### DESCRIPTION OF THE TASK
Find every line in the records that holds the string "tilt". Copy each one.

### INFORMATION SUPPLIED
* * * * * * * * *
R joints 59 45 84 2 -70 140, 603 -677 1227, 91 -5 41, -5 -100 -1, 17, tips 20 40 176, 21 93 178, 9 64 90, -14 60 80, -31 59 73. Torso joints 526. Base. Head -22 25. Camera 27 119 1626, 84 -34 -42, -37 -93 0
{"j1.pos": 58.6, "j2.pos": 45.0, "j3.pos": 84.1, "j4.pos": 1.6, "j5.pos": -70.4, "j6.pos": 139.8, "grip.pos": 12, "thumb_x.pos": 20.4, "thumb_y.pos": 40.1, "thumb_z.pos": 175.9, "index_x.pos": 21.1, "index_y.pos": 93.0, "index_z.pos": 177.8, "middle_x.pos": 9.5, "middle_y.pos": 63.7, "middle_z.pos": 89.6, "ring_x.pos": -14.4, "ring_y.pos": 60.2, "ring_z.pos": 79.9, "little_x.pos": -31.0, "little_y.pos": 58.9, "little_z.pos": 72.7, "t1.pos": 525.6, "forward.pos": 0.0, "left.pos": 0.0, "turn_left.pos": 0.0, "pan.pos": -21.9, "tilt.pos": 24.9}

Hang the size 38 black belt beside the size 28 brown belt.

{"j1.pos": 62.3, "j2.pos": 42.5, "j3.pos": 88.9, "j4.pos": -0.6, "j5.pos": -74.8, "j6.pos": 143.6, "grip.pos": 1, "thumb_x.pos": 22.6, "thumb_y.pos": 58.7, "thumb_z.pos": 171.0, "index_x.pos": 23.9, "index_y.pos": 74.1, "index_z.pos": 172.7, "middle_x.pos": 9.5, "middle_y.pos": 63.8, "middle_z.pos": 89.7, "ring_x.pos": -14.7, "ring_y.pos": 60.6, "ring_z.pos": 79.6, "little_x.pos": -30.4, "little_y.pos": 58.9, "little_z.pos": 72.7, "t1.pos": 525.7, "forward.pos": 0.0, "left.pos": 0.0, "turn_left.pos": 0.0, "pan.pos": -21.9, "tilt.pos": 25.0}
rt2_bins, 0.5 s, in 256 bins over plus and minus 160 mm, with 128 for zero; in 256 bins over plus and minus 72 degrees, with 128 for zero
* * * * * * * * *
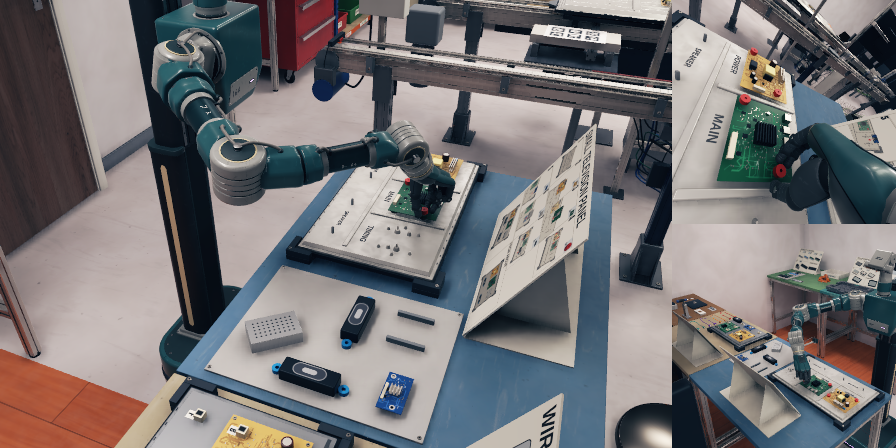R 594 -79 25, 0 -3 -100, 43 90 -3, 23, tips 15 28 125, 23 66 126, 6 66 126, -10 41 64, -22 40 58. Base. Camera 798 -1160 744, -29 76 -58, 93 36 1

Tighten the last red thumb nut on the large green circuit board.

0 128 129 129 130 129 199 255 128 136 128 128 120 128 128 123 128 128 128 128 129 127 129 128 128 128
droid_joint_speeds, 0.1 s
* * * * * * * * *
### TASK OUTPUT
{"j1.pos": 58.6, "j2.pos": 45.0, "j3.pos": 84.1, "j4.pos": 1.6, "j5.pos": -70.4, "j6.pos": 139.8, "grip.pos": 12, "thumb_x.pos": 20.4, "thumb_y.pos": 40.1, "thumb_z.pos": 175.9, "index_x.pos": 21.1, "index_y.pos": 93.0, "index_z.pos": 177.8, "middle_x.pos": 9.5, "middle_y.pos": 63.7, "middle_z.pos": 89.6, "ring_x.pos": -14.4, "ring_y.pos": 60.2, "ring_z.pos": 79.9, "little_x.pos": -31.0, "little_y.pos": 58.9, "little_z.pos": 72.7, "t1.pos": 525.6, "forward.pos": 0.0, "left.pos": 0.0, "turn_left.pos": 0.0, "pan.pos": -21.9, "tilt.pos": 24.9}
{"j1.pos": 62.3, "j2.pos": 42.5, "j3.pos": 88.9, "j4.pos": -0.6, "j5.pos": -74.8, "j6.pos": 143.6, "grip.pos": 1, "thumb_x.pos": 22.6, "thumb_y.pos": 58.7, "thumb_z.pos": 171.0, "index_x.pos": 23.9, "index_y.pos": 74.1, "index_z.pos": 172.7, "middle_x.pos": 9.5, "middle_y.pos": 63.8, "middle_z.pos": 89.7, "ring_x.pos": -14.7, "ring_y.pos": 60.6, "ring_z.pos": 79.6, "little_x.pos": -30.4, "little_y.pos": 58.9, "little_z.pos": 72.7, "t1.pos": 525.7, "forward.pos": 0.0, "left.pos": 0.0, "turn_left.pos": 0.0, "pan.pos": -21.9, "tilt.pos": 25.0}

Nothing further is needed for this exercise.